Stock/ Money
Stocks Slide After Weak Jobs Report
Stocks were slumping Friday morning after the LaboUr Department reported that private-sector job creation remained weak in June and a report showed factory orders declined more than expected.
The LaboUr Department said 83,000 private-sector jobs were created. The consensus estimate had been that the economy had created 110,000 private-sector jobs.
At the same time, the economy shed 125,000 nonfarm jobs, the first decline in six months. But 225,000 of people who had lost jobs were workers who had been let go by the Census Bureau. The U.S. unemployment rate fell from 9.7 per cent to 9.5 per cent. That reflected a decline in the number of people seeking jobs.
President Barack Obama said the economy is improving, though not as fast as he would like.
Meanwhile, the Commerce Department said factory orders fell 1.4 per cent in May after eight straight monthly increases. Economists had expected a 0.8 per cent decline. Declines in transportation equipment orders were the biggest issue. Boeing (BA) is the biggest contributor to this category, and orders for new jets have fallen.
The Dow Jones industrials ($INDU) were off 91 points to 9,641. A loss Friday would be its seventh in a row. The Standard & Poor’s 500 Index ($INX) was down 9 points to 1,019, and the Nasdaq Composite Index ($COMPX) was off 16 points to 2,099.
Private job growth was the focus of this employment report because it was expected that the decline in Census Bureau jobs would be so large.
Private-sector jobs have risen every month this year and are up 593,000 since December.

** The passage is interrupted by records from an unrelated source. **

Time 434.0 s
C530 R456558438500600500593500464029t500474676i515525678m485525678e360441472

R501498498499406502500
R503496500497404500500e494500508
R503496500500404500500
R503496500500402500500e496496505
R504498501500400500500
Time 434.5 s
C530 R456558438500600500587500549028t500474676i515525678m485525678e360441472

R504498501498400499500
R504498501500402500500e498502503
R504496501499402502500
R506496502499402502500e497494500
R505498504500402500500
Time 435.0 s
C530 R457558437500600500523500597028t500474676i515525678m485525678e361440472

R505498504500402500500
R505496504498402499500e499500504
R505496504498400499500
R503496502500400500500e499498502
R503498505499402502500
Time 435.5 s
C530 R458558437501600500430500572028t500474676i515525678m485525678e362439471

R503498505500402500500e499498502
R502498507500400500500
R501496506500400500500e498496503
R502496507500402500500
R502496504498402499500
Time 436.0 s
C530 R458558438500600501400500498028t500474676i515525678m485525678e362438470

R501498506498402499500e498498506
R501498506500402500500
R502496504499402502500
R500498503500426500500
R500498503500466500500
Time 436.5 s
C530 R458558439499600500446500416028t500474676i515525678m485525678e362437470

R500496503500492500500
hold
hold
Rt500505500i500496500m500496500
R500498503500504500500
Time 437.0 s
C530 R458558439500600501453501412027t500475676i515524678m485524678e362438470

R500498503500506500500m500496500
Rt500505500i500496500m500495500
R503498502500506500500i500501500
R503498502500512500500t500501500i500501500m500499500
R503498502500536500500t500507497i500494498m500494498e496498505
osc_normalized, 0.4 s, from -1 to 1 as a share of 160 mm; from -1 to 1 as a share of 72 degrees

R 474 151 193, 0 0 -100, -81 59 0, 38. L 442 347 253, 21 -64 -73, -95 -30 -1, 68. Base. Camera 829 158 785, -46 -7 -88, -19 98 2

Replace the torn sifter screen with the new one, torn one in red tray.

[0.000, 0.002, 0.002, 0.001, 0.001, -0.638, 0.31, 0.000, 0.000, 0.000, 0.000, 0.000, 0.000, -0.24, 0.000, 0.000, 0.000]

But that growth slowed to a trickle in May, as the economy created just 33,000 jobs that month.
The jobs report suggested it will take years for the economy to recover the 8 million-plus jobs lost since the recession began in December 2007.
The recession was caused in part by the financial market crash of 2008, the massive decline in basic industries such as steel and auto manufacturing, and by the exporting of millions of jobs overseas by employers seeking lower employment costs.
Only 10 of the 30 Dow stocks were higher, led by Verizon Communications (VZ) and Johnson & Johnson (JNJ), up 1.6 per cent to $26.78 and 0.6 percent to $59.45, respectively. Only 33 Nasdaq-100 stocks were higher, led by Biogen Idec (BIIB), up 5.9 per cent to $49.44.
Marketwatch.com said that French pharmaceuticals maker Sanofi-Aventis (SNY) was looking at Allergan (AGN) and Genzyme (GENZ) as acquisition targets. Allergan was up 7.6 per cent to $62.54, while Genzyme jumped 5.2 per cent to $52.44.
Crude oil was down 35 cents to $72.60. Gold was off $2.10 to $1,204.60. The euro was up 0.6 per cent to $1.25945. The 10-year Treasury yield was at 2.97 per cent, up from 2.927 percent on Thursday.
Apple (AAPL) was down 1.1 per cent to $245.72. The company disclosed that the formula it used to measure signal strength in its new iPhone 4 is faulty. A software fix will be available in a few weeks.